As work schedules go, "it's ideal," Bacon said. And though no one's ever called a network drama series an easy gig, he recognizes that it could have been harder.
"When I compare it to Kyra, the truth is, she was in almost every scene" of "The Closer" (which filmed in Los Angeles).
"And she talked so much. And the more she talked, the more they wrote. And so in some ways, it's easier for me. My thing's a little more physical. But I do get a couple of days off," he said. "When the bad guys work, a lot of times I'm not there."
He approached playing Ryan Hardy, he said, the way he approaches any role.
"One of the first things that I do for any character is I build my own backstory . . . and I'll start with whatever the writer wants to share with me in terms of his ideas," Bacon said.
"What appeals to me always is what the person is on the inside. I mean, what was my relationship with my parents like? How did I grow up? Why am I drinking so much? . . . Why did I go into the FBI? Why did the FBI kick me out? What have I been doing these last 10 years between then and now? I am not the writer, you know. I'm the guy who thinks about my part and who he is and who he could be."
I asked if he could pinpoint any of the ways his own upbringing -- Bacon's the youngest child of the late architect and Philadelphia city planner Edmund Bacon, who'd appeared on the cover of Time when Kevin was 6 -- had influenced the person he became.
"There's like nature and nurture, right? Which is constantly changing. As I like to say, I was driving in my Prius listening to NPR the other day, and there was a great thing about happiness and the nature of happiness, and how much of it is actually hereditary," Bacon replied.

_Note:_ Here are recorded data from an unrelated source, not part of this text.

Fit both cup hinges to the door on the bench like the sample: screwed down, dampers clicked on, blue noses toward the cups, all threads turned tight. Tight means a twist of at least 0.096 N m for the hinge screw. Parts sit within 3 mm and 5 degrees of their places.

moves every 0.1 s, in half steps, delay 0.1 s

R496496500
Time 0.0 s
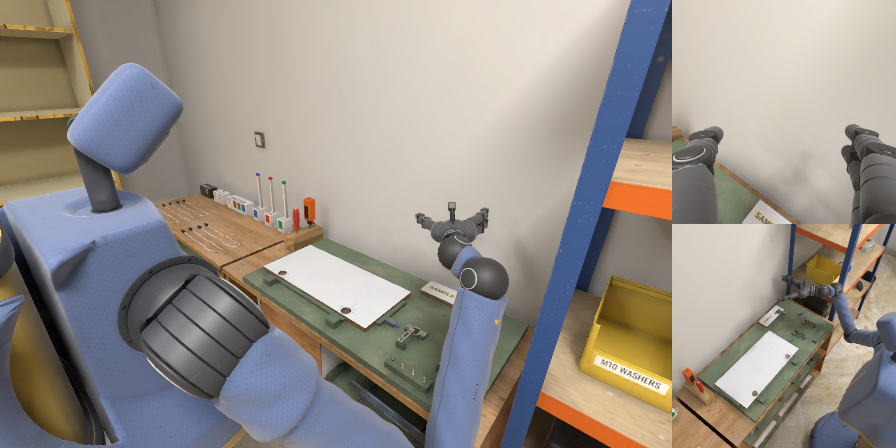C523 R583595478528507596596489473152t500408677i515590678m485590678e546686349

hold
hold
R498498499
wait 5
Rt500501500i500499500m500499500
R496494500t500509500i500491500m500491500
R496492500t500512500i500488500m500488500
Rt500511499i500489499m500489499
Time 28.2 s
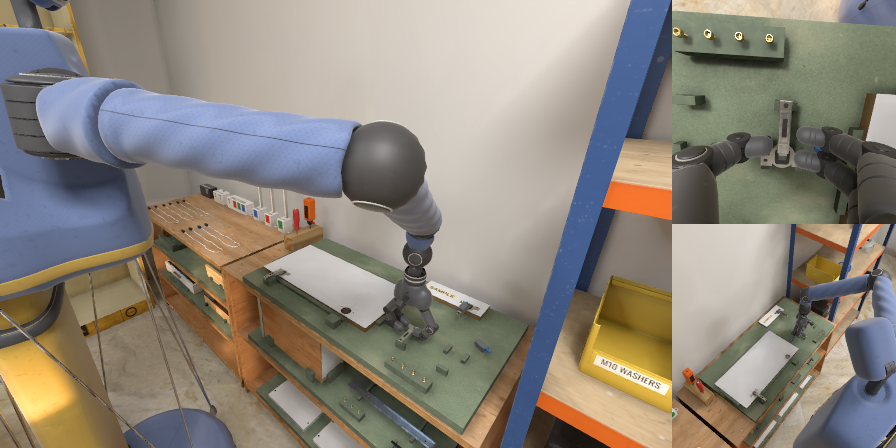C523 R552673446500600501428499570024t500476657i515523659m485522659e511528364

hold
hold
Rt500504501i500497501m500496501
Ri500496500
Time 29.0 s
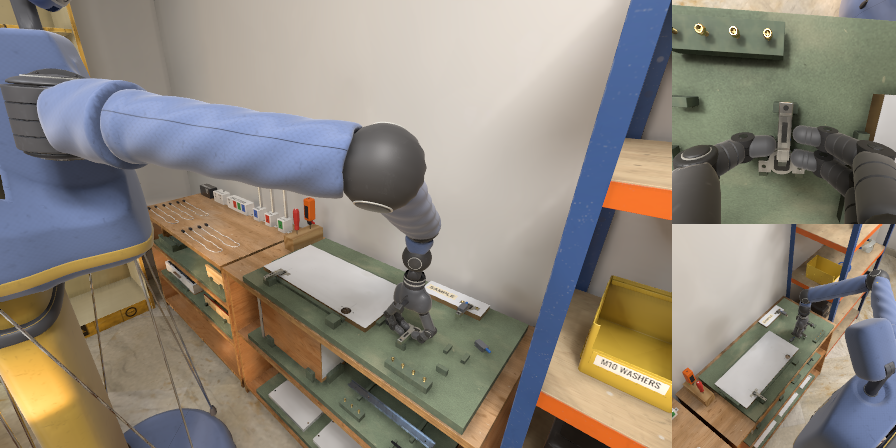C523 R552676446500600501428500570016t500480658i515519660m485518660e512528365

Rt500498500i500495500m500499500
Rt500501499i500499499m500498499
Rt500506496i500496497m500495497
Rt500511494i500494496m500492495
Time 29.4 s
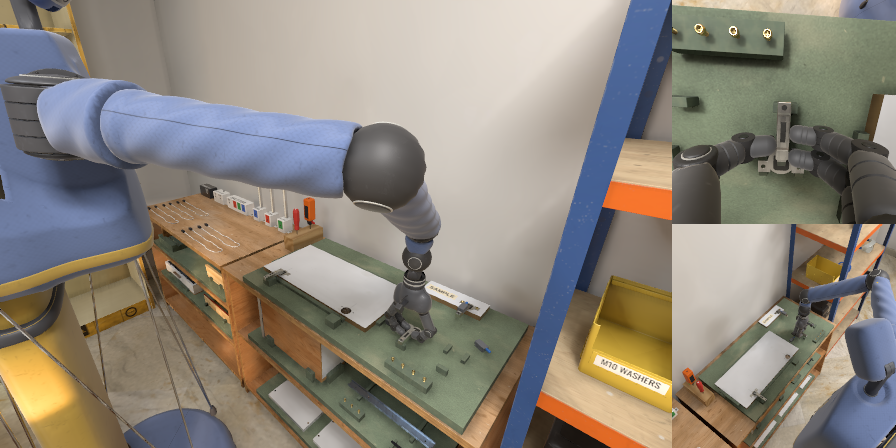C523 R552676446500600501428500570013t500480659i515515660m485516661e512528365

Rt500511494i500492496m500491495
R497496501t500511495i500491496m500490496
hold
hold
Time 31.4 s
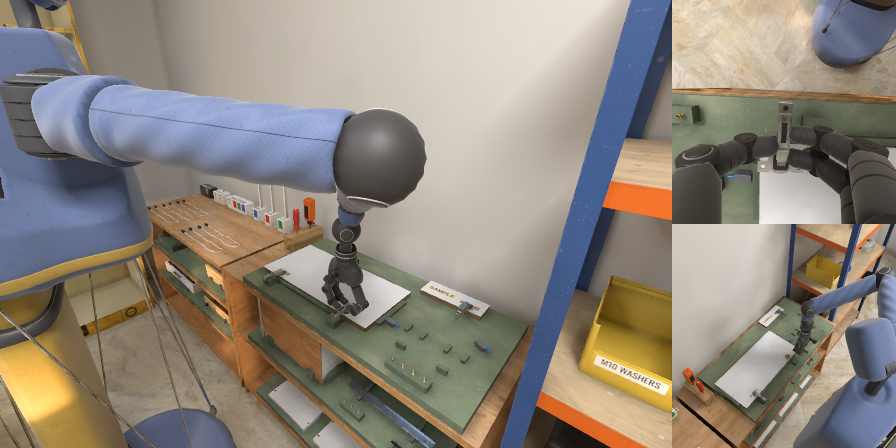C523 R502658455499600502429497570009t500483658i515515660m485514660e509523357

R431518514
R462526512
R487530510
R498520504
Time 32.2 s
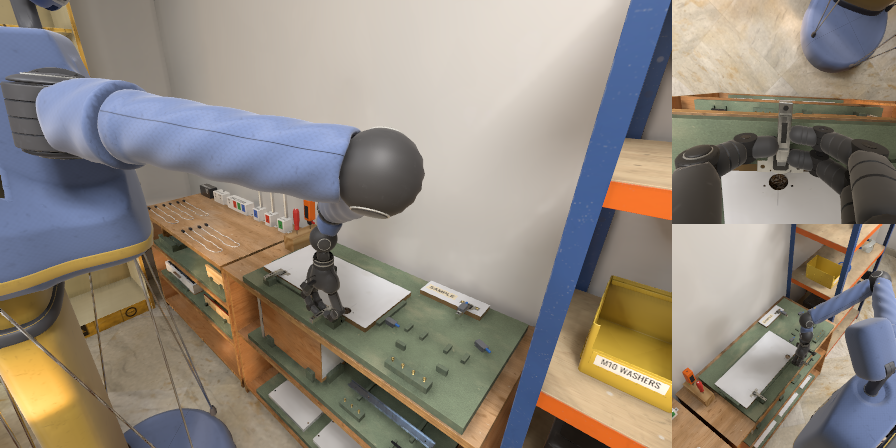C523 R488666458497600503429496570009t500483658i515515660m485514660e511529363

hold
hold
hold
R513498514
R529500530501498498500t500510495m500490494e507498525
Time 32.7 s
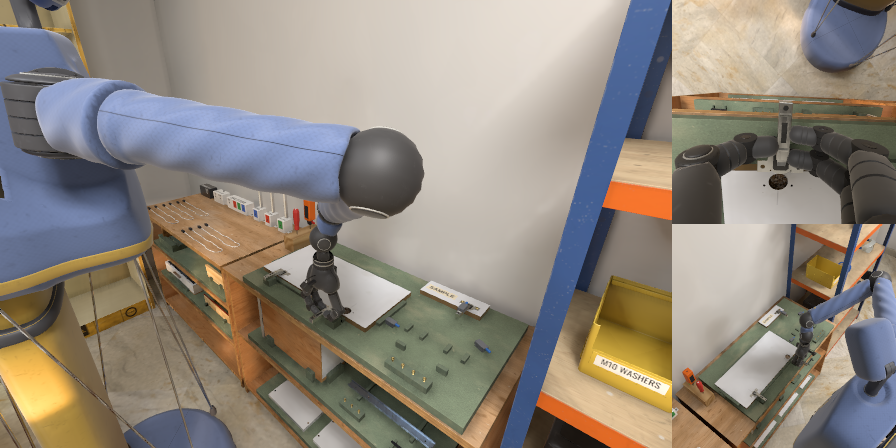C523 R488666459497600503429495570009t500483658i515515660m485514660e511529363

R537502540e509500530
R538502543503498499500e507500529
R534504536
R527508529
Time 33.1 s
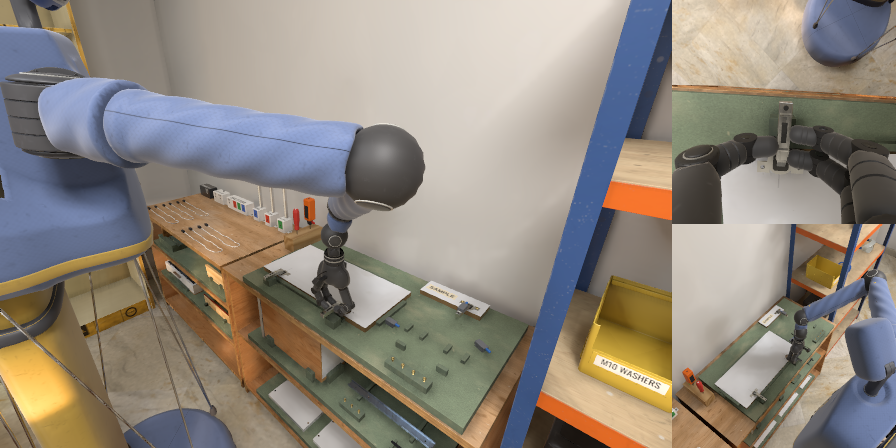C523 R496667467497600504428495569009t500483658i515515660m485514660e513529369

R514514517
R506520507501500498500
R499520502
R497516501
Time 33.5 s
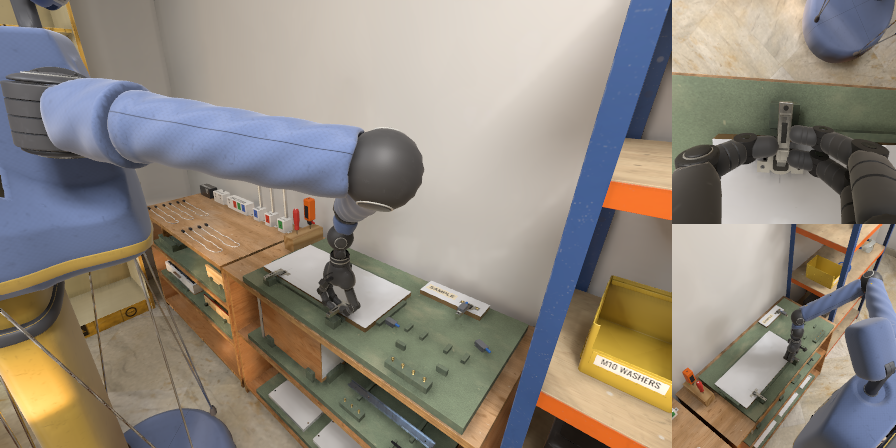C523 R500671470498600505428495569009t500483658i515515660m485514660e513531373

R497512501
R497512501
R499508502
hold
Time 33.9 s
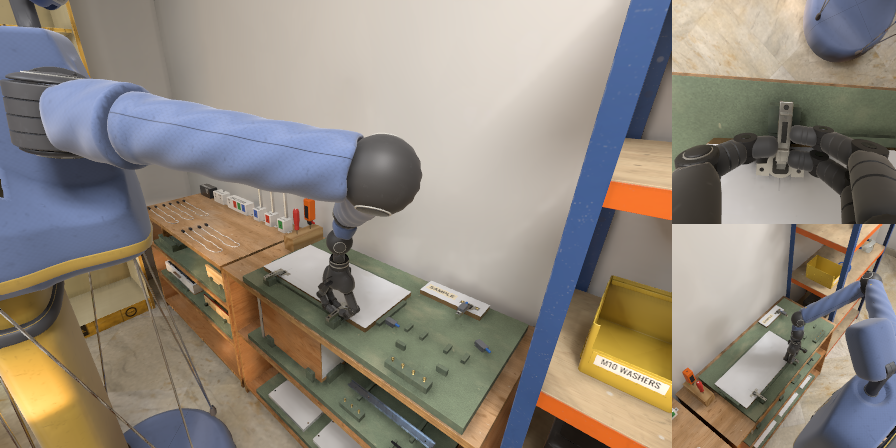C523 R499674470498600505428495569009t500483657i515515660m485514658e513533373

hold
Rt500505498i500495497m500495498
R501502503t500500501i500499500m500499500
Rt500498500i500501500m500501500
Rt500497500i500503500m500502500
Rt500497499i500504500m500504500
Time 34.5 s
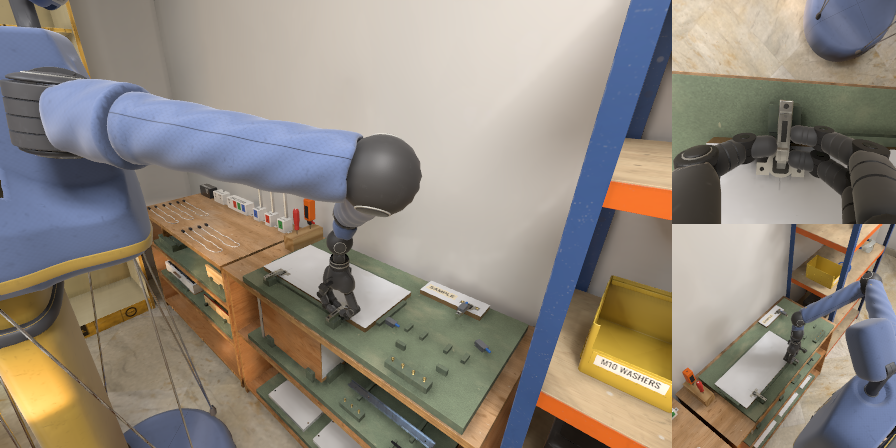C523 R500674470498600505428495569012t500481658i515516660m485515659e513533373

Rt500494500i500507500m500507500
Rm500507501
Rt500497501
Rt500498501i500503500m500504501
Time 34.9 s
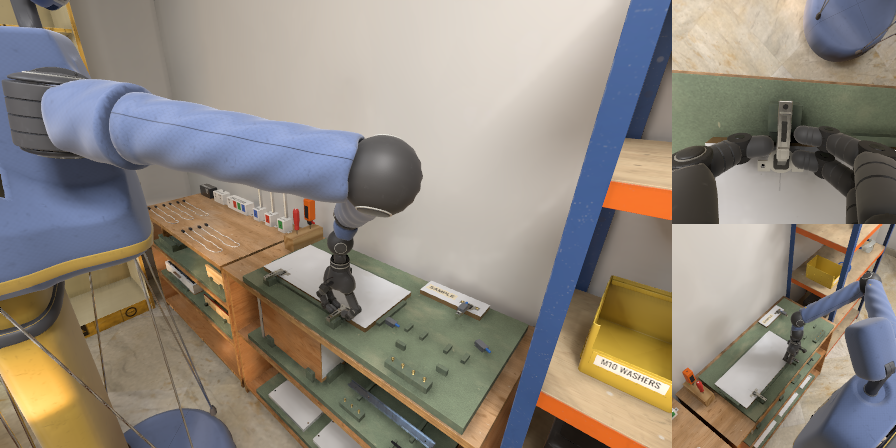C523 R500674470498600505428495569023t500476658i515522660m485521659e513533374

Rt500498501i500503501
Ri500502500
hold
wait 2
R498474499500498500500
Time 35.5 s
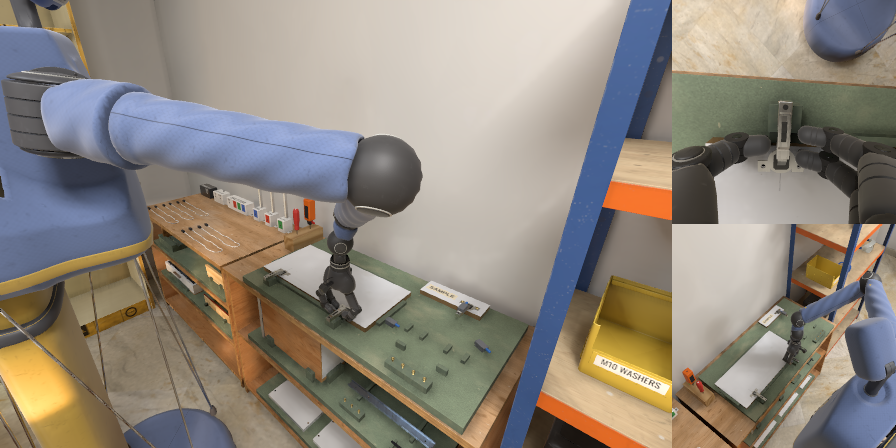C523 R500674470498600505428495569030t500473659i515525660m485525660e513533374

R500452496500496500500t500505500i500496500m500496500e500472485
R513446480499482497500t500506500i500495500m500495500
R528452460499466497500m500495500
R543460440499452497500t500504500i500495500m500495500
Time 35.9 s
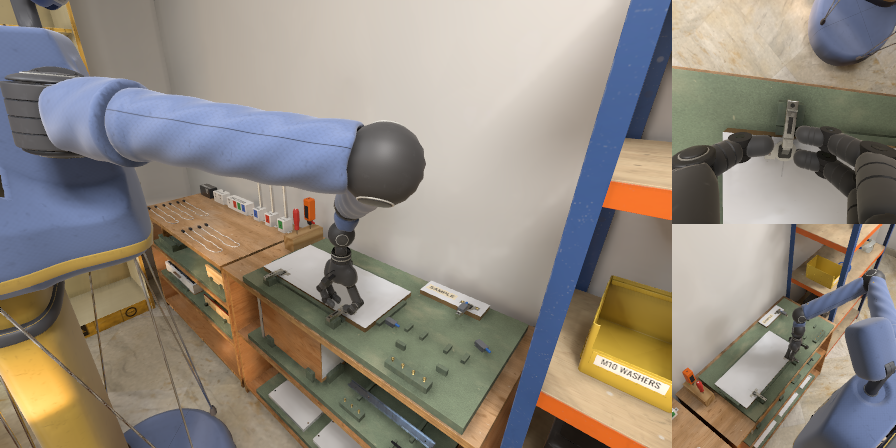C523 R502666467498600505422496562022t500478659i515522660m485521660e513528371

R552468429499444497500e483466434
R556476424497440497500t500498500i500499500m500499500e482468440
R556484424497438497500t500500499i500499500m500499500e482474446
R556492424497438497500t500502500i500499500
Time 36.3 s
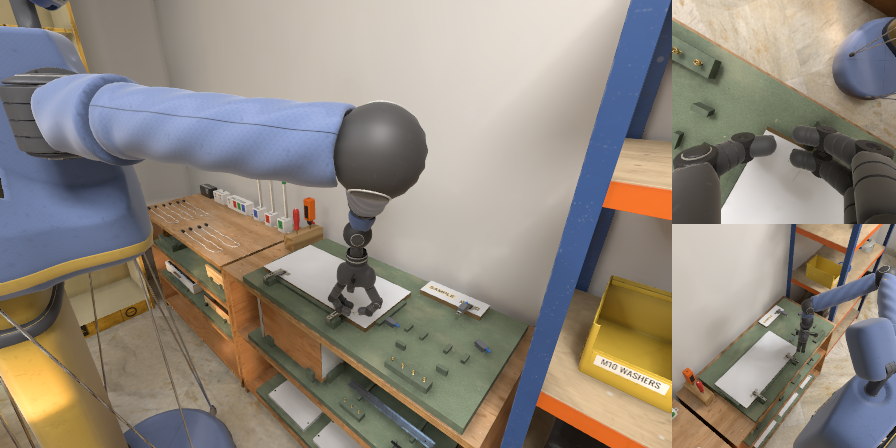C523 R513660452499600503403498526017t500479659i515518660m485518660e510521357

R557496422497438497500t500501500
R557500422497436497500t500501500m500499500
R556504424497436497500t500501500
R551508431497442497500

"I come from a family of six. And long before I knew what an actor was, I could remember walking into a room and wanting people to watch me, wanting to amuse people, be seen. I felt like an actor when I was coming right out of the box. Or let me just say, performer of some kind. So that's like a natural thing for me.
"On the other hand, on the nurture side, my father, while he was not a wealthy man, was very successful in his job as a city planner in Philadelphia.
"So he was my first exposure to fame and to what fame really was. And I knew that I wanted that, too."